American mourning dress, circa 1845; the Metropolitan Museum of Art

American mourning dress, circa 1848; the Metropolitan Museum of Art. Just look at the quality of that silk and the delicate mesh mitts!

Mourning parasol, 1895-1900; the Metropolitan Museum of Art

In a related vein of all things somewhat macabre, I was alerted to a fascinating article about Cross Bones Graveyard in London.  Originally an unconsecrated burying yard for the prostitutes that characterised London’s South Bank in 16th century, it has taken on a social dimension as a place amidst its gleaming upscale surroundings to remember the forgotten, outcast dead.

In death, the liminal sex workers of London have come to occupy a larger space than they ever did in life.  It’s absolutely worth a read as we move into the Halloween season.

Halloween, and its associated liturgical holidays of All Saints Day and All Souls, have historically been about affirming the place of the dead in community — both as members of the heavenly church and as remembered former members of the church militant here on earth.  New Orleans has a vibrant tradition surrounding All Saints Day — La Toussaint as it was brought over from France — and much of it reflects the collision between cultures that happened in the Crescent City.  White-washing family tombs, cleaning away debris and dirt, lighting candles, decorating the tombs, and sharing a meal amongst them all characterise the day.

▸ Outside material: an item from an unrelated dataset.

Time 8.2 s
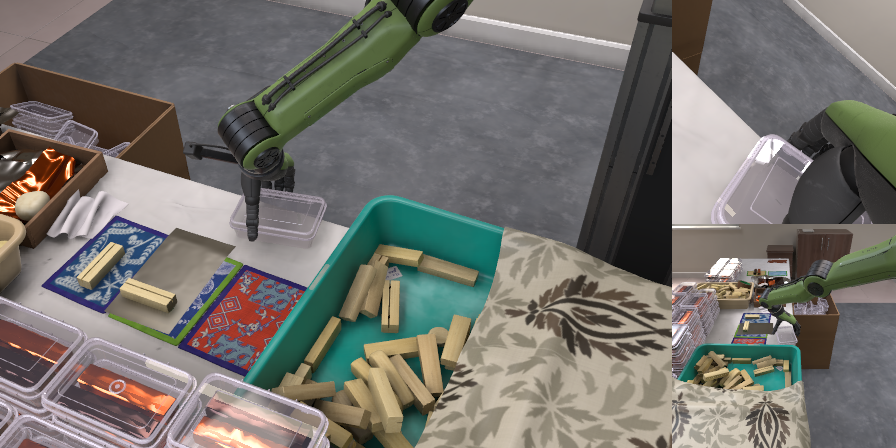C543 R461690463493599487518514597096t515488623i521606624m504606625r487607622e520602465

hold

The dead loom large in New Orleans, but never so much as in October.  It’s impossible to ignore the cemeteries of New Orleans, which is the thing I’ve liked most about them.  Unlike the manicured memorial parks that are increasingly popular around the country, the cemeteries of New Orleans remain visible and retain their dignity, etched into the landscape and staking the claims of the dead among the still living.